Third – do not assume that your employees will remember that federal DOT regulations trump any state statutes around recreational drug use. The reality is that for some people the slogan “just say no” doesn’t work. Consider spelling out certain drugs that prohibited (while also including some catch-all wording for substances not specifically named), but if you do make sure that it is kept up to date and that you have employees sign off whenever a new substance is added to the list. Also remind them of any prescription medications that can also cause impairment. Consider having alternative duties for employees who have a medical requirement to take these medications. Regardless of the cause of the impairment, your company could be found liable should an incident occur while an employee is under any level of impairment.
Fourth – consider conducting other forms of testing, especially during the hiring process. Yes, it is an additional cost, but it may be a less expensive form of insurance against potential liability. Additionally, it provided more evidence of due diligence that can be used as a defence should you be brought into court. If you do use other test, be sure to include that in your policy.
Finally, make sure your policy prescribes recommended sanctions to be taken against employees that do report to work impaired or fail a random test. Be prepared to monitor compliance with these penalties and document all instances.
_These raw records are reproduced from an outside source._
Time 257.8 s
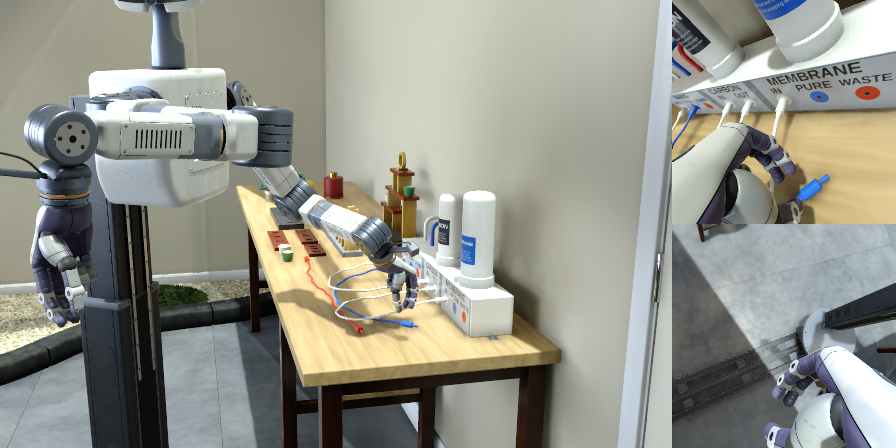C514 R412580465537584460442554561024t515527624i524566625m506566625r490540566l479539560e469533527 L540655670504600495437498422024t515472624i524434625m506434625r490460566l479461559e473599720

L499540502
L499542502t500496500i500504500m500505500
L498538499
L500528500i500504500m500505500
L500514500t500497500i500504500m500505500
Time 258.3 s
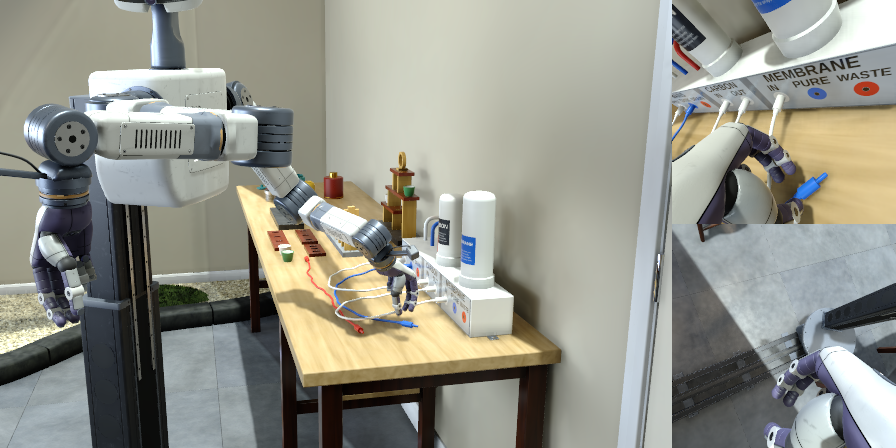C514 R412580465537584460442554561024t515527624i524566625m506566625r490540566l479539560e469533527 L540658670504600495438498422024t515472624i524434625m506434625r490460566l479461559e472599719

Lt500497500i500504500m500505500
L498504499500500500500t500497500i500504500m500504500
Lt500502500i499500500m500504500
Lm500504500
This must be something that gets 100% compliance. Ensure that supervisors do not make exceptions – you can’t just feel sorry for someone and “let them off this time”. Making exceptions opens the door for appeals and potentially could be used against you should a law suit be filed.
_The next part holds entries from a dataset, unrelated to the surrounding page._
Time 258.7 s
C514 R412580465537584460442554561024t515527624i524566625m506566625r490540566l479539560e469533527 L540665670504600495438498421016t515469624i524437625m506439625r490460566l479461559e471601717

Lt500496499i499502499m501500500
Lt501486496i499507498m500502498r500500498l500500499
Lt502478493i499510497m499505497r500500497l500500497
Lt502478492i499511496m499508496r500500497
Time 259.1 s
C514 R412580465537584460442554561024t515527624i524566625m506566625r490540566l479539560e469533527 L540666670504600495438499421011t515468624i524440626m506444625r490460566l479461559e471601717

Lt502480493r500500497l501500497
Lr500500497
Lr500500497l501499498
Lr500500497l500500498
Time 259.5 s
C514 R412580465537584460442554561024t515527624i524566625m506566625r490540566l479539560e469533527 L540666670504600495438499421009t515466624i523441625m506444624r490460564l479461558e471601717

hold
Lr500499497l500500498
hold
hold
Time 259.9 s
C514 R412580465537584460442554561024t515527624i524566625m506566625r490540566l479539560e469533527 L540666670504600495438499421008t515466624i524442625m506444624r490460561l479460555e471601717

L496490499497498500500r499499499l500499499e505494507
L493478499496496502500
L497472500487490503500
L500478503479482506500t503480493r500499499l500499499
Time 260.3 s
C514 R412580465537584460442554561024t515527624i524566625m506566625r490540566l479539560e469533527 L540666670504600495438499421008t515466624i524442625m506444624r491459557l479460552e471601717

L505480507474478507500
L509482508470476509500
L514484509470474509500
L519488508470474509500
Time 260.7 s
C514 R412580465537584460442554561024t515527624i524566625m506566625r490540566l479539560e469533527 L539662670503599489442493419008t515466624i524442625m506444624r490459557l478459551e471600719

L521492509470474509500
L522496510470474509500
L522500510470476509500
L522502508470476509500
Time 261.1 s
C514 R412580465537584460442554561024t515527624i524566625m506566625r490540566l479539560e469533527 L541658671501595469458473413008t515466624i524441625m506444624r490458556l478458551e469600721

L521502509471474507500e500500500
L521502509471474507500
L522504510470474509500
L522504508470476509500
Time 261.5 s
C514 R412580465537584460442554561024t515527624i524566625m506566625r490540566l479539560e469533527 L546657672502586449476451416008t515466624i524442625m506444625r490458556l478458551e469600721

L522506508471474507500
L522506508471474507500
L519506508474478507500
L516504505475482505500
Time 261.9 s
Overall the formula is simple – have a policy, keep it up to date, train and document that all employees are aware of the policy and its penalties and finally ensure that management has “bought into” the policy. The world is changing and not all state legislatures are taking our industry into consideration when new laws are enacted. It’s up to us to make sure that we not only keep the public safe but to also take steps to our liability when someone inevitably violates our policies.